À mon sens, le pire serait d’identifier une énième catégorie de "victimes" sans travailler sur la qualité des réponses qui seront apportées à ceux qui sont encouragés à se plaindre. Il se profile, et j’en suis heureuse, que les adultes, parents et enseignants doivent s’en mêler quel que soit l’âge de l’enfant. Ça n’a pas toujours été le cas. Tant qu'on a considéré qu'il fallait que les enfants s'endurcissent en règlant leurs problèmes entre eux, on a dénié l'impact de ces violences. Aujourd’hui, les parents sont déchirés entre l’hyperprotection et l’abstention pour soi-disant favoriser l’autonomie. Encore faut-il que les réactions soient proportionnées et adaptées. En l’absence de réponse de l’institution scolaire, certains parents vont directement au commissariat ou essayent de régler le problème directement avec les parents du harceleur ou avec l’enfant lui-même. Mais nombre d’enfants ne disent rien soit parce qu’ils ont peur des représailles, soit parce qu’ils ont honte, soit encore parce qu’à leurs yeux, la haine et la souffrance valent mieux que l’indifférence.

Du côté du harceleur et de ses parents, les choses ne sont pas simples d’autant que la distinction n’est pas toujours évidente : le harcelé à l’école n’a pas toujours conscience de harceler plus petit que lui à la maison et le harceleur peut être un ancien harcelé qui perçoit mal les conséquences de ses actes. Les parents du harceleur sur-réagissent ou minimisent mais ne sont pas aidés à comprendre qu’il s’agit d’un symptôme. Quant aux jeunes "témoins" à qui on enjoint de dénoncer les faits, ils sont pris dans un discours contradictoire qu’il conviendrait d’éclaircir sur les conditions qui justifient la dénonciation.

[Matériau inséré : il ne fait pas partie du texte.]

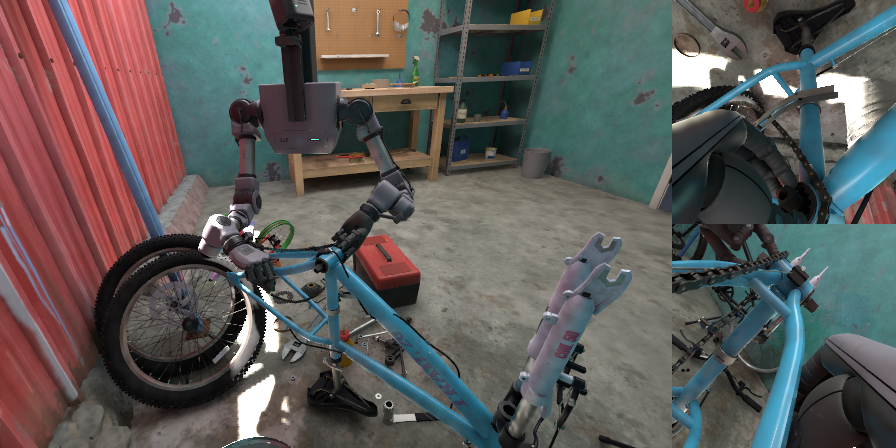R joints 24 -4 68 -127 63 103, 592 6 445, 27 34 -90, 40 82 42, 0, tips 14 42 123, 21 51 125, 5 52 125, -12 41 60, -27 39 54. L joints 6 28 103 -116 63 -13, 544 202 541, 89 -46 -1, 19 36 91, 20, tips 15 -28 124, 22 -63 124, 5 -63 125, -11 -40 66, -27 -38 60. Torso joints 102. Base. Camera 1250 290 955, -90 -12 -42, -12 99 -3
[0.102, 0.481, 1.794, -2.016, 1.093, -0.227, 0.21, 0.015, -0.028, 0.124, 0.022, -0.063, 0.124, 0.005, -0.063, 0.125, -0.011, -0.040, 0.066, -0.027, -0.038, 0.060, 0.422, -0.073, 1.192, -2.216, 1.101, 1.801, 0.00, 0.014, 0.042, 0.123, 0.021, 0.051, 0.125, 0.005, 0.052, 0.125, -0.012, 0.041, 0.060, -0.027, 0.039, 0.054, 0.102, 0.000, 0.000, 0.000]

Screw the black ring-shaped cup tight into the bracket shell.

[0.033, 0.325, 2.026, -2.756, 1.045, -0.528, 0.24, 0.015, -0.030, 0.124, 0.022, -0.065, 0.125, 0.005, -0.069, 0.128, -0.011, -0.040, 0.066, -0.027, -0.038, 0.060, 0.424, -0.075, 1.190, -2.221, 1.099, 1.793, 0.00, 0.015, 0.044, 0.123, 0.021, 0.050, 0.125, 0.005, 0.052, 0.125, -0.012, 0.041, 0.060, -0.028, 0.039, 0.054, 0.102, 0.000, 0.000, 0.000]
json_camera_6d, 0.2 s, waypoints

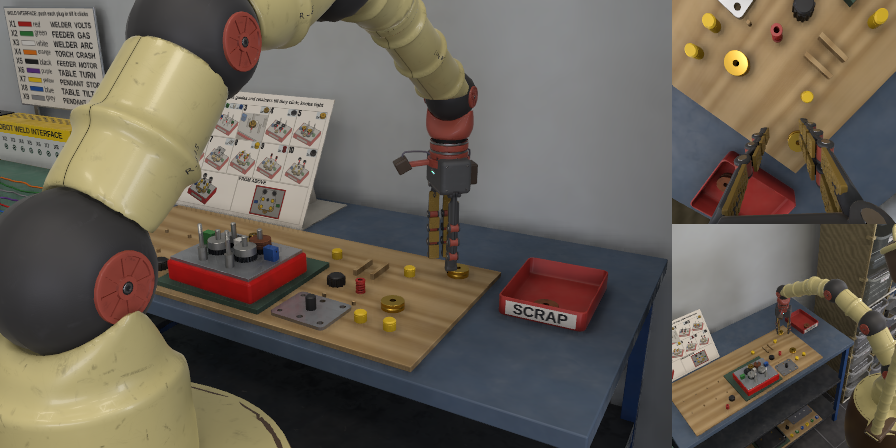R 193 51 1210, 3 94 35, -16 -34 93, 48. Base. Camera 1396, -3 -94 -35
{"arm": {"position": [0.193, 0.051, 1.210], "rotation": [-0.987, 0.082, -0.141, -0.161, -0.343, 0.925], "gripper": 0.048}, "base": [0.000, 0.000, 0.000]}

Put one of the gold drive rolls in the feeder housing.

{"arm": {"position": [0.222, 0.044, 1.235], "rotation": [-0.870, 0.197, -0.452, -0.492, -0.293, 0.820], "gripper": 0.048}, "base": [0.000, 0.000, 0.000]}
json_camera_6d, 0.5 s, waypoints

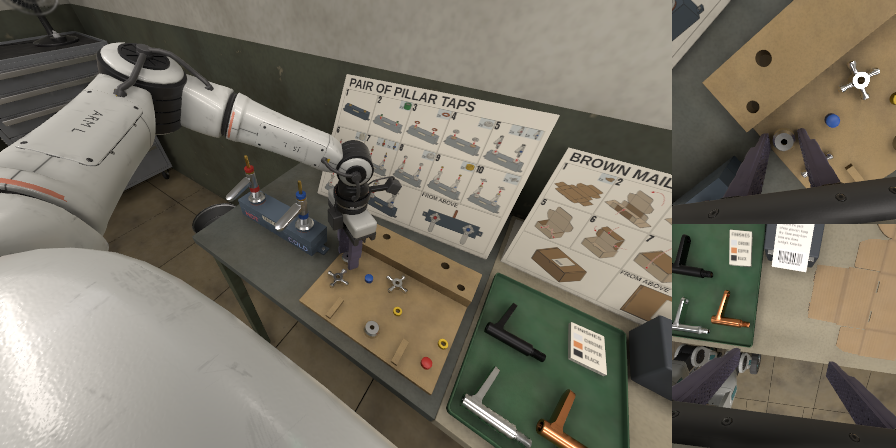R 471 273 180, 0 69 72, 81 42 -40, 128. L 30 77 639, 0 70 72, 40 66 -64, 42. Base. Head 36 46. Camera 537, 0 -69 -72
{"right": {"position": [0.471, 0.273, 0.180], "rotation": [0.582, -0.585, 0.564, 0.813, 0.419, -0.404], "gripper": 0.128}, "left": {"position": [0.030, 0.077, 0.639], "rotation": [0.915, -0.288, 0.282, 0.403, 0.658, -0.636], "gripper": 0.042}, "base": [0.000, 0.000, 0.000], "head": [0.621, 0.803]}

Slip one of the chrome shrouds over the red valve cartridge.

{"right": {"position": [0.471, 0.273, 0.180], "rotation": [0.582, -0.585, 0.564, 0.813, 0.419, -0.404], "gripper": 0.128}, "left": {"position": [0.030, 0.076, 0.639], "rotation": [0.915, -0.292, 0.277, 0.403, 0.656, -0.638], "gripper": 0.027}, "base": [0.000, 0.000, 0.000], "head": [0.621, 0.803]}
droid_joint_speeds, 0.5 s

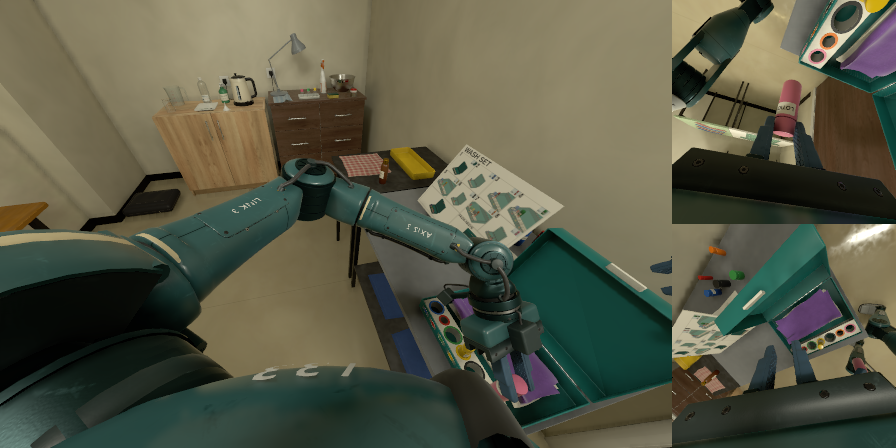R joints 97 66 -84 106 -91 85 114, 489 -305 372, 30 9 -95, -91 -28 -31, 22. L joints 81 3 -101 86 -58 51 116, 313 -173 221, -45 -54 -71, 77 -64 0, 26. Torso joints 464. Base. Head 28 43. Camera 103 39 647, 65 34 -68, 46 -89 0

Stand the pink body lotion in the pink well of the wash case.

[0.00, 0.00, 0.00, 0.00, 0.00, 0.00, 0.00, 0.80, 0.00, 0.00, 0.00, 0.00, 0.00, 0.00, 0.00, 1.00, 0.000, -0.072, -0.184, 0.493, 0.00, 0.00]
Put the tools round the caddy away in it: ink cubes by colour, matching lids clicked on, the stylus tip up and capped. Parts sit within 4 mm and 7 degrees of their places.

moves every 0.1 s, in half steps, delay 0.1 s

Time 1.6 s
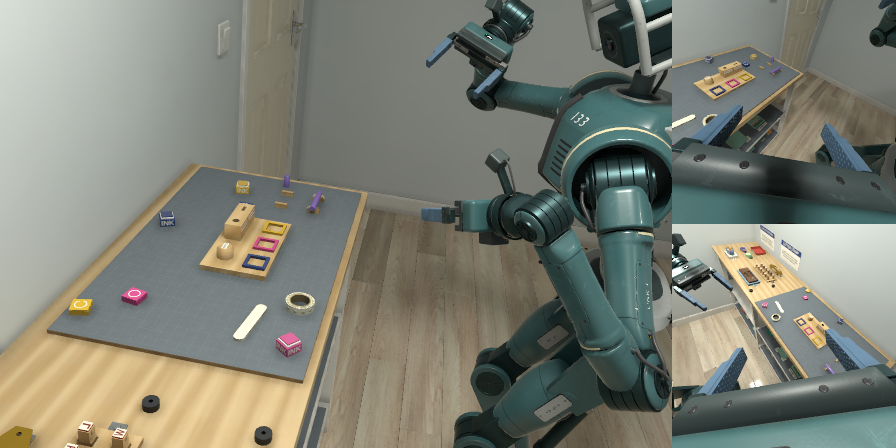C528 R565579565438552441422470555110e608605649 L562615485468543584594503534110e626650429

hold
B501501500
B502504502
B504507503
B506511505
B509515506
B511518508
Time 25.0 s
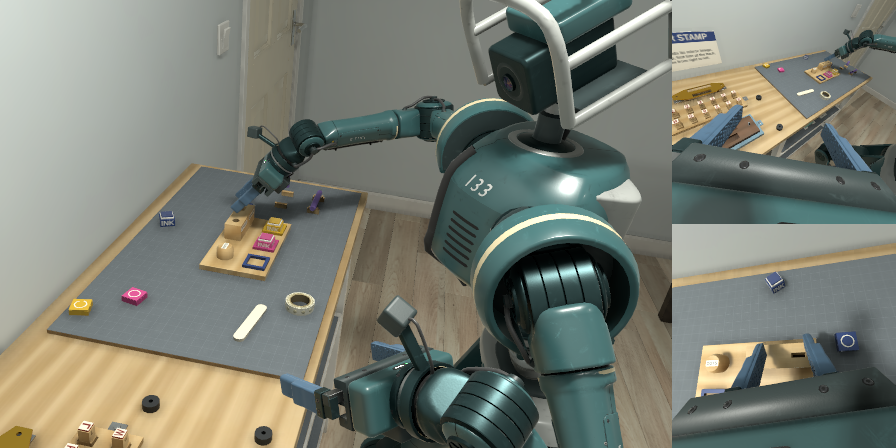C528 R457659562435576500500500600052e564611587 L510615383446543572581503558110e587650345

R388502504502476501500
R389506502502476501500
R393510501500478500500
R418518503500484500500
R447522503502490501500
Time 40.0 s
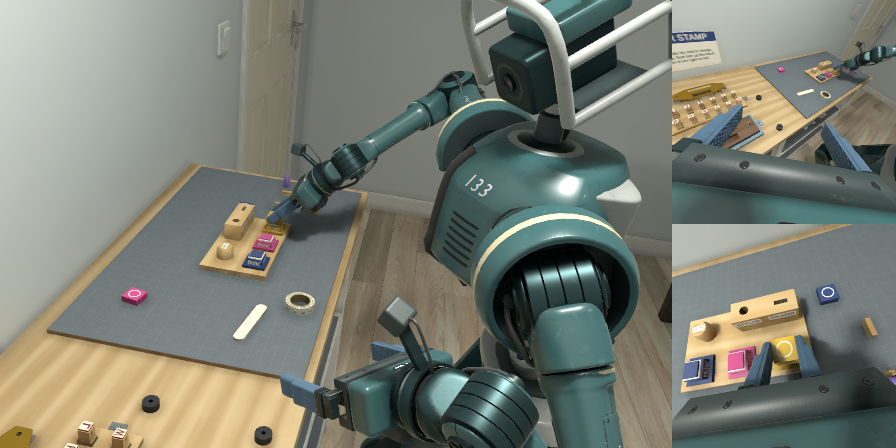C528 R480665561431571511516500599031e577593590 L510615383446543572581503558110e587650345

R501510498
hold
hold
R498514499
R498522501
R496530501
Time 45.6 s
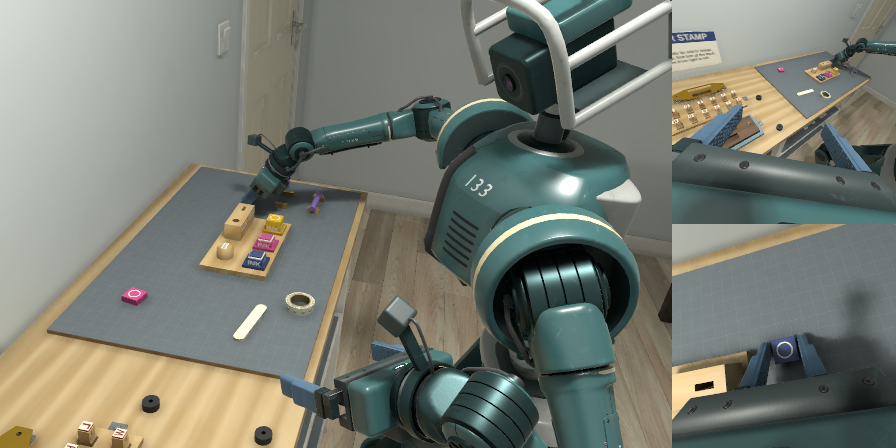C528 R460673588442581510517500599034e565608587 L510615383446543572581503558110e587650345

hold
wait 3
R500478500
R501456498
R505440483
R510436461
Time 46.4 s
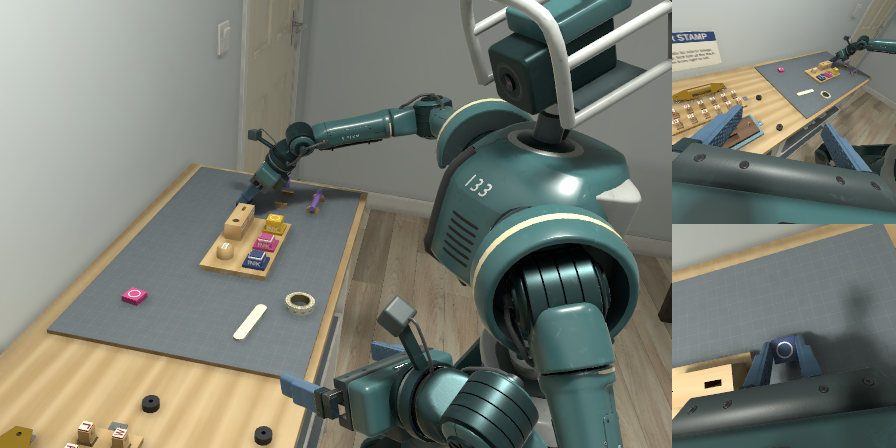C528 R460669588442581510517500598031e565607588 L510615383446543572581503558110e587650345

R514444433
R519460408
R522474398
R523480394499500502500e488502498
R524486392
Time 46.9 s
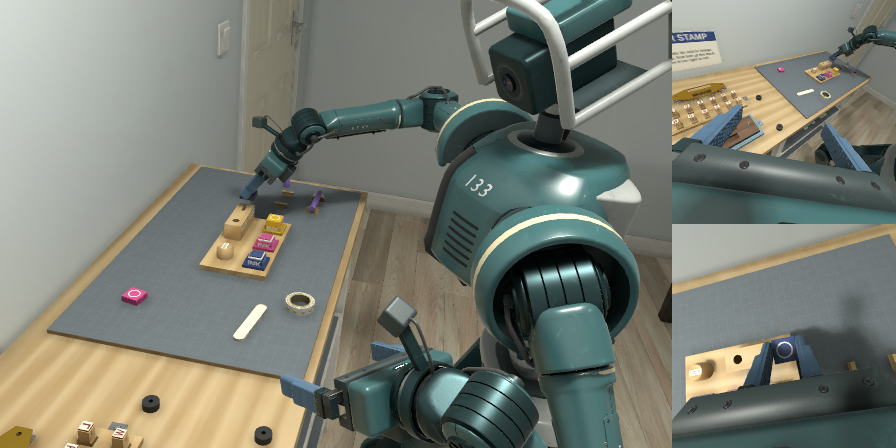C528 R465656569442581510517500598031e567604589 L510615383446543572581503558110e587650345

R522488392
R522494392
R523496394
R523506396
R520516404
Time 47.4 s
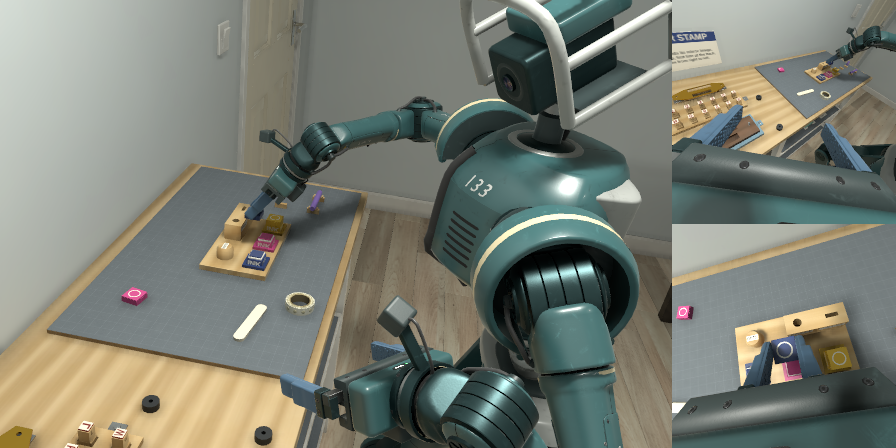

Quel constat peut-on faire des dispositifs anti-harcèlement à l'école ? En prenant en compte ce qui est mis en place fait à l'étranger, quelles leçons peut-on tirer ? Quelles ont été les méthodes les plus efficaces ? Et celles qui se sont avérées décevantes ?

Caroline Eliacheff : Etant déjà très en retard par rapport à d'autres pays, on peut espérer que nous n'allons pas tenter de refaire le monde. Car il est prouvé qu'on obtient toujours une baisse significative de la violence à l'école en mettant en pratique deux ordres de mesures: des règles et des sanctions précises condamnant toute violence ET une politique éducative globale impliquant TOUS les enfants, leurs parents, les enseignants qui n'ont, à ce jour, aucune formation pour répondre à ces situations. Ils  devront accepter, ce qui serait une révolution à l'Education Nationale, de traiter ce problème par une politique de prévention et de ne pas le traiter seuls. Ce qui revient à dire que la répression isolée et les portiques de sécurité n'ont pas le même effet que la responsabilité partagée. À titre préventif, le jeu des trois figures  imaginé par Serge Tisseron pour les maternelles pose les bases de l’empathie et du sens moral. 

Peut-on vraiment prétendre éradiquer toute "violence" chez les enfants ? Ne faut-il pas mesurer ? Un monde sans enfants parfois joueur ou charieur, n'est-ce pas une fiction d'un monde aseptisé ?

Caroline Eliacheff : Je partage votre remarque sur la fiction d’un monde aseptisé ou la normalité s’apparenterait au bonheur, à la tranquillité à l’injonction permanente d’être "épanoui" dans un monde sans violence. Il s’agit bien sûr d’une illusion. L’éducation ne consiste pas à filtrer l’existence mais à permettre aux enfants de dépasser les épreuves inévitables auxquelles ils vont avoir à se confronter.